To support browsing a particular entity, simply include the "BrowsePaths" aspect in its aspect union:
```aidl
// DatasetAspect.pdl
/**
* A union of all supported metadata aspects for a Dataset
*/
typeref DatasetAspect = union[
DatasetKey,
...
BrowsePaths
]
```
By declaring this aspect, you can produce custom browse paths as well as query for browse paths manually using a CURL like the following:
```aidl
curl --location --request POST 'http://localhost:8080/entities?action=browse' \
--header 'X-RestLi-Protocol-Version: 2.0.0' \
--header 'Content-Type: application/json' \
--data-raw '{
"path": "/my/custom/browse/path",
"entity": "dataset",
"start": 0,
"limit": 10
}'
```
Notice that you must provide
a. A "/"-delimited root path for which to fetch results.
b. An entity "type" using its common name ("dataset" in the example above).
#### Timeseries aspects
Timeseries aspects are aspects that have a timestampMillis field, and are meant for aspects that continuously change on a
timely basis e.g. data profiles, usage statistics, etc.
Each timeseries aspect must be declared "type": "timeseries" and must
include [TimeseriesAspectBase](https://github.com/linkedin/datahub/tree/master/metadata-models/src/main/pegasus/com/linkedin/timeseries/TimeseriesAspectBase.pdl)
, which contains a timestampMillis field.
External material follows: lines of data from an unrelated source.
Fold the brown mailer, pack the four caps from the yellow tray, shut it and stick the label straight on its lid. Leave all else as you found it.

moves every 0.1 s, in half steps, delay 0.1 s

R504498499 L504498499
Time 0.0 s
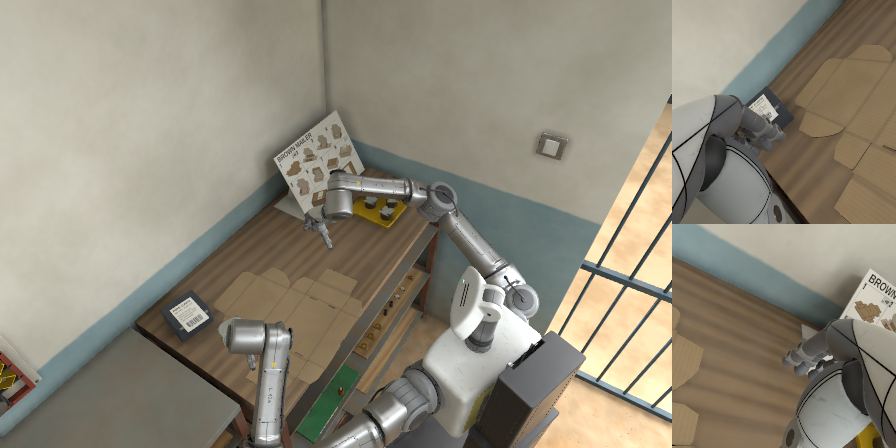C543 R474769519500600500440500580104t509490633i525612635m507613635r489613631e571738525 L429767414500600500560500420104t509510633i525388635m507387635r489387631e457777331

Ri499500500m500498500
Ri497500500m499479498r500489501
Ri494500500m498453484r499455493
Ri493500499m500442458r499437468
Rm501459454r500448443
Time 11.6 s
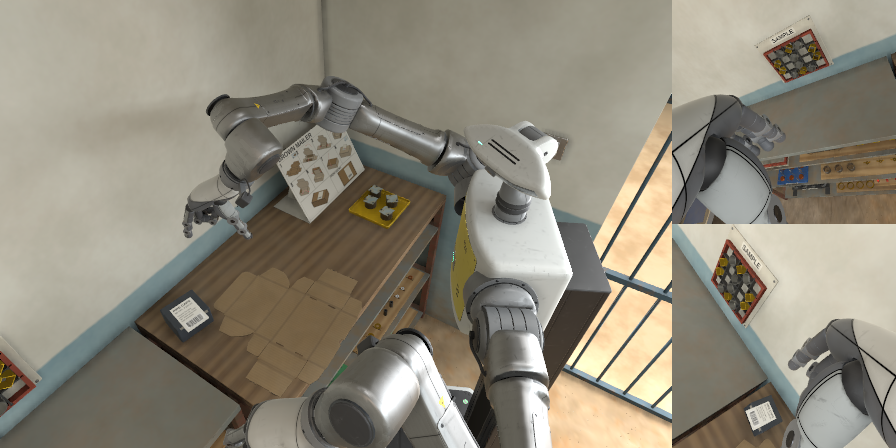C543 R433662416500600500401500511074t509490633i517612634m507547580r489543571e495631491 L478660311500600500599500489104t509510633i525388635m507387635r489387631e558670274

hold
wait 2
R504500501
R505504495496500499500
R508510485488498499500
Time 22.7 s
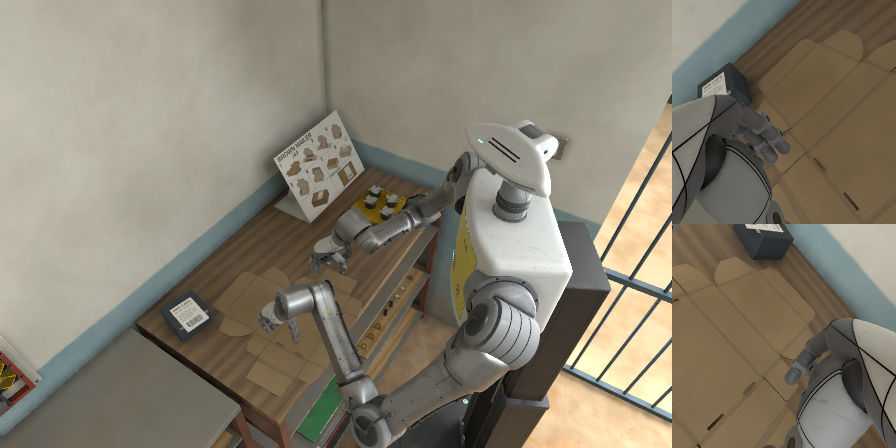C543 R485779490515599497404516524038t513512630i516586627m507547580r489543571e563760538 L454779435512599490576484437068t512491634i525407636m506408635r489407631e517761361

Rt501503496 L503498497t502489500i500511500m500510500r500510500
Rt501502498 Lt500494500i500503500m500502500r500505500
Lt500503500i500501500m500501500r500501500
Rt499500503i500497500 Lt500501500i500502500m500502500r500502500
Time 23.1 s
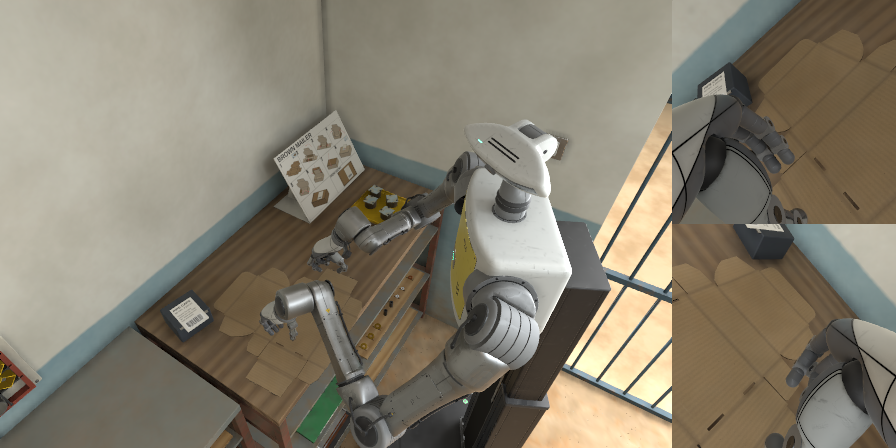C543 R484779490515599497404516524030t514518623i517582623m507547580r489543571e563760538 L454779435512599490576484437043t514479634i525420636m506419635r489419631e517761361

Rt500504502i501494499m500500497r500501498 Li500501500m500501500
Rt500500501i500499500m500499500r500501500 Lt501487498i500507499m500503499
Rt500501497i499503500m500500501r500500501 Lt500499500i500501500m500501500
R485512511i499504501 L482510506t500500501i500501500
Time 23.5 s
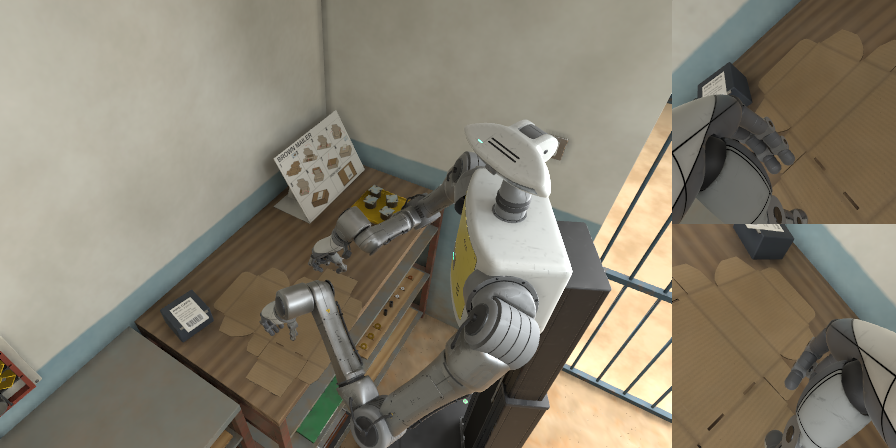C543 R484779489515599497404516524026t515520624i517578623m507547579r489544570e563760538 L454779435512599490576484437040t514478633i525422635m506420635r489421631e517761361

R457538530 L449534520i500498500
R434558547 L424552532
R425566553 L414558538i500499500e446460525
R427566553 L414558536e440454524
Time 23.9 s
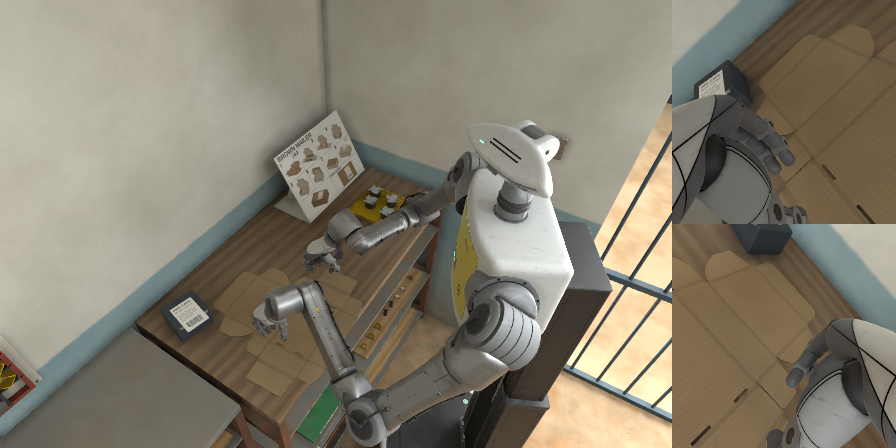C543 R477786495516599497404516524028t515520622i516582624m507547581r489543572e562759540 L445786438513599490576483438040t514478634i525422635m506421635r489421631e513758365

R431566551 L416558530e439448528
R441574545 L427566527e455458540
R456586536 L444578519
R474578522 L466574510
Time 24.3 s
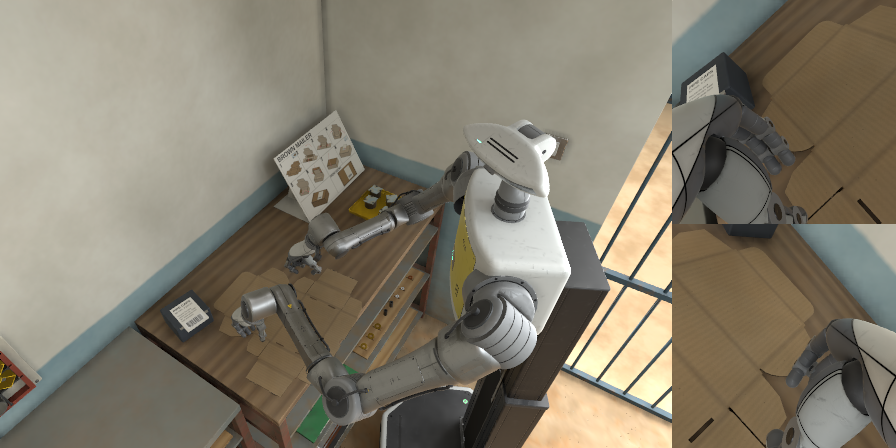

Timeseries aspect cannot have any fields that have the @Searchable or @Relationship annotation, as it goes through a
completely different flow.
Please refer
to [DatasetProfile](https://github.com/linkedin/datahub/tree/master/metadata-models/src/main/pegasus/com/linkedin/dataset/DatasetProfile)
to see an example of a timeseries aspect.
Because timeseries aspects are updated on a frequent basis, ingests of these aspects go straight to elastic search (
instead of being stored in local DB).
You can retrieve timeseries aspects using the "aspects?action=getTimeseriesAspectValues" end point.